Lehmer’s totient problem Euler’s totient function $\varphi$ is a function defined over $\mathbb{N}$ so that $\varphi(n)=|\{m\mid m<n\wedge (m,n)=1\}|$.
Now Lehmer’s totient problem asks whether $n$ is prime iff $\varphi(n)$ divides $n-1$. 
I am curious whether the question can be expressed as a question in ring language. More specifically, whether there is a firs order formula $\psi(x)$ in the ring language so that $\mathbb{Z}\models \psi(n)$ if and only if $\varphi(n)$ divides $n-1$. 

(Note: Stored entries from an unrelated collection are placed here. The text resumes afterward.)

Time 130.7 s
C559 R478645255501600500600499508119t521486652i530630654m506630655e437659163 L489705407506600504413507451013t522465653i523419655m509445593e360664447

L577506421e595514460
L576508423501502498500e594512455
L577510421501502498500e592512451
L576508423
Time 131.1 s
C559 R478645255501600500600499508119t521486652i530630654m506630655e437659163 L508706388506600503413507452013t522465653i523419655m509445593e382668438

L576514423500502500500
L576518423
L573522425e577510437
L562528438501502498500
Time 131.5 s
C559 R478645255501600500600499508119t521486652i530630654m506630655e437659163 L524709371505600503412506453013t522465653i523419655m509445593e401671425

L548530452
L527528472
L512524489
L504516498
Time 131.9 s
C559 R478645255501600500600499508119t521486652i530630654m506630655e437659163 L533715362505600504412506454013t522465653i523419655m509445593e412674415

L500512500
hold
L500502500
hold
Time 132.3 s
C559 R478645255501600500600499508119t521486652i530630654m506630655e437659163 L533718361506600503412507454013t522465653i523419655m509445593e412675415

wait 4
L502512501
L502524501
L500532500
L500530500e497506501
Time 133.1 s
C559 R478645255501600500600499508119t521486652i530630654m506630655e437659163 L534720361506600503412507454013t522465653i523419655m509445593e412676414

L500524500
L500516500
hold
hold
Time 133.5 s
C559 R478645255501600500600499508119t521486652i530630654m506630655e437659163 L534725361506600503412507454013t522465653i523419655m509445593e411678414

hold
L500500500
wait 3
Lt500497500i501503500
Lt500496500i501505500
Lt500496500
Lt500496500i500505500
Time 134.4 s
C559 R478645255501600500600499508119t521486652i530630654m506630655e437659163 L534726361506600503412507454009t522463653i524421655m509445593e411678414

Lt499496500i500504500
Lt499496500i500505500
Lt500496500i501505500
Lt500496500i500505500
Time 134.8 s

Remark As James pointed out, the question has a positive answer. But what I really want is an algebraic answer. Probably the question was not in a proper shape. How about this: 
Whether there is a first order formula $\psi(x,y)$ in  the ring language so that there is theory $A$ extending axioms of ring theory in a proper way (which is not necessary consistent with theory of $\mathbb{Z}$) so that 
(1).  $ A\vdash\forall x\exists y\psi(x,y)\wedge (\forall x \forall y(\psi(x,y)\rightarrow( y\mbox{ divides } x-1\leftrightarrow x\mbox{ is prime})) ) $;  and
(2). For all $m$ and $n$, $\mathbb{Z}\models \psi(n,m)$ if and only if $m=\varphi(n)$.
 A: Yes. Every computable relation on $\mathbb{Z}$ can be defined with a first-order formula in the language of rings. 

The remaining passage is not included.